Левон Абгарович извлек из конверта письмо, заглянул в него:
— Владимир Демидович Сухарев.
— Никогда не слыхал. А ты?
— Гуманитарные науки и вообще философия, увы, всегда были вне моей компетенции. Доверимся лауреатам, отцам нации.
— Сколько они просят?
— Надо дать ровно столько, чтобы сумма произвела впечатление и на самих лауреатов, и на прочих философов с модными в верхних эшелонах власти идеями. Но можно и иначе, если посмотреть на вещи шире и с дальним прицелом, а именно — учредить ежегодную премию не менее чем в пятьдесят тысяч баксов за самую выдающуюся, требующую лишь мощной раскрутки идею помодней и пользующуюся спросом в верхах.
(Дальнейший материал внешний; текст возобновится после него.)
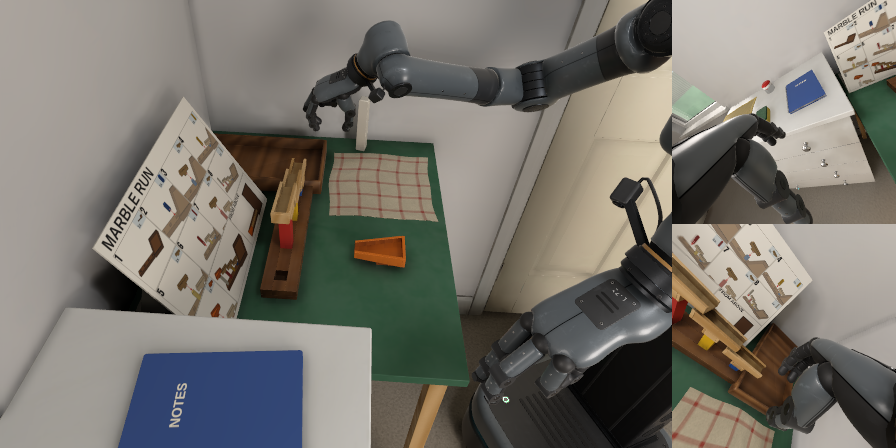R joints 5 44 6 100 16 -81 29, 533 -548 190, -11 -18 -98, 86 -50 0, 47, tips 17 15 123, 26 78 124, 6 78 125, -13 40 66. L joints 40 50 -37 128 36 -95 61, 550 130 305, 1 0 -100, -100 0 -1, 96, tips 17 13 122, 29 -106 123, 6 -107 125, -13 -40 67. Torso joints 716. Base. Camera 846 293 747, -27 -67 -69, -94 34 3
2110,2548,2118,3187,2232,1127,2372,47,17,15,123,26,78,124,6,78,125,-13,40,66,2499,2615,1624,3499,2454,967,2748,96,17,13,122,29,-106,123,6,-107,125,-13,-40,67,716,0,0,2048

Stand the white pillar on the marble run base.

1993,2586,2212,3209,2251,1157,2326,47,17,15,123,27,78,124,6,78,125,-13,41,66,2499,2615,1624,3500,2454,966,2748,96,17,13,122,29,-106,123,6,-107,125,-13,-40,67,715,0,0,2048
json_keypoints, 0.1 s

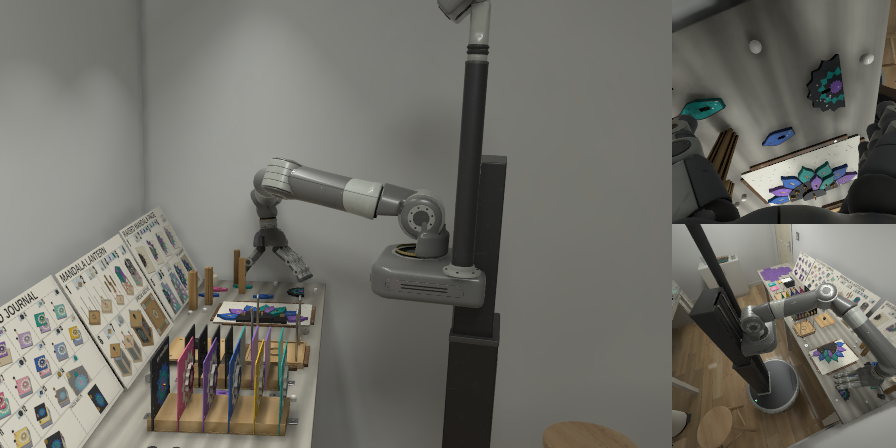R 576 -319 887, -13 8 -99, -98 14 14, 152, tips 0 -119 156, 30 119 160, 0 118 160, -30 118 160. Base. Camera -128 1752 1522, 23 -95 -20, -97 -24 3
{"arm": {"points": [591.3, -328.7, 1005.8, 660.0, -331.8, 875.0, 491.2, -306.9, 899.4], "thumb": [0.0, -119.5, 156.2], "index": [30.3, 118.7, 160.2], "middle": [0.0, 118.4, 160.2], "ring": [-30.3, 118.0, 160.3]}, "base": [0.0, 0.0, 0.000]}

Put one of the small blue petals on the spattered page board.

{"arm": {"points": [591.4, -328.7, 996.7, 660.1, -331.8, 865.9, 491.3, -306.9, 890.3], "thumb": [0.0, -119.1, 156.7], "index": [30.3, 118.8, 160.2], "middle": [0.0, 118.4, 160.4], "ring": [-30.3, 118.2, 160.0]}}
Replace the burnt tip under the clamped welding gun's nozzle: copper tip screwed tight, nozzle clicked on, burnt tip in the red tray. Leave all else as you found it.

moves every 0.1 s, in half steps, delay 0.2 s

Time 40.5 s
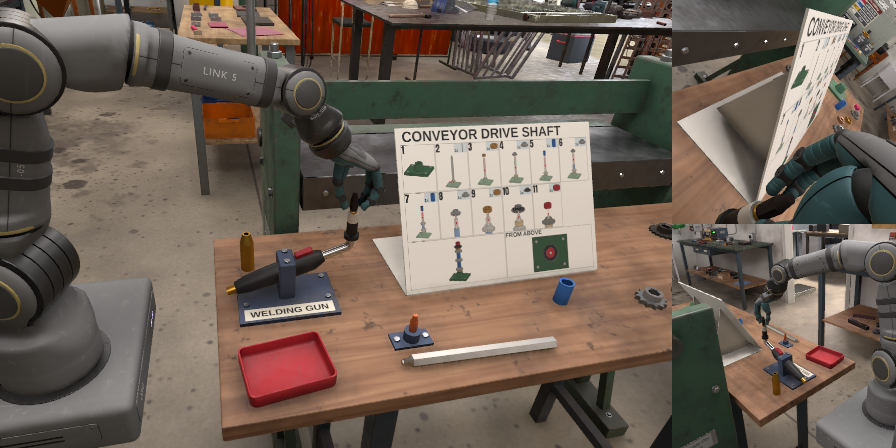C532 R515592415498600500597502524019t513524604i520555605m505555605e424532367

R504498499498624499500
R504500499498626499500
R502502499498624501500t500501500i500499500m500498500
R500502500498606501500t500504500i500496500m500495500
Премия банка «Русское наследие». Или еще проще: Премия «Русского наследия». Ты представляешь, Кеша, — от возбуждения Левон Абгарович даже вспотел, — ты только представь себе: «Лауреат „Русского наследия“»!.. Звучит, как финал с колоколами из «Ивана Сусанина»! И вручать ее не у тебя в кабинете, а в нашем графском особняке, как только отреставрируем его. И сделать его штаб-квартирой жюри Премии «Русского наследия», которое мы сколотим из тех же лауреатов. А по фронтону аршинными золотыми буквами: «Благотворительный фонд отечественной — а лучше бы даже „национальной“! — культуры банка „Русское наследие“»! И тогда никакие иваны ивановичи ивановы, никакие инкогнито не посмеют на него позариться. Интеллигенция стеной встанет! Я ведь именно об этом веду речь, а вовсе не о какой-то там премии. Ну как, Кеша?..
Иннокентий Павлович в который уже раз не мог не подивиться мгновенной сметке и рекламной сноровке своего заместителя.
— Для начала пригласи его к нам, — как можно равнодушнее и небрежнее сказал он.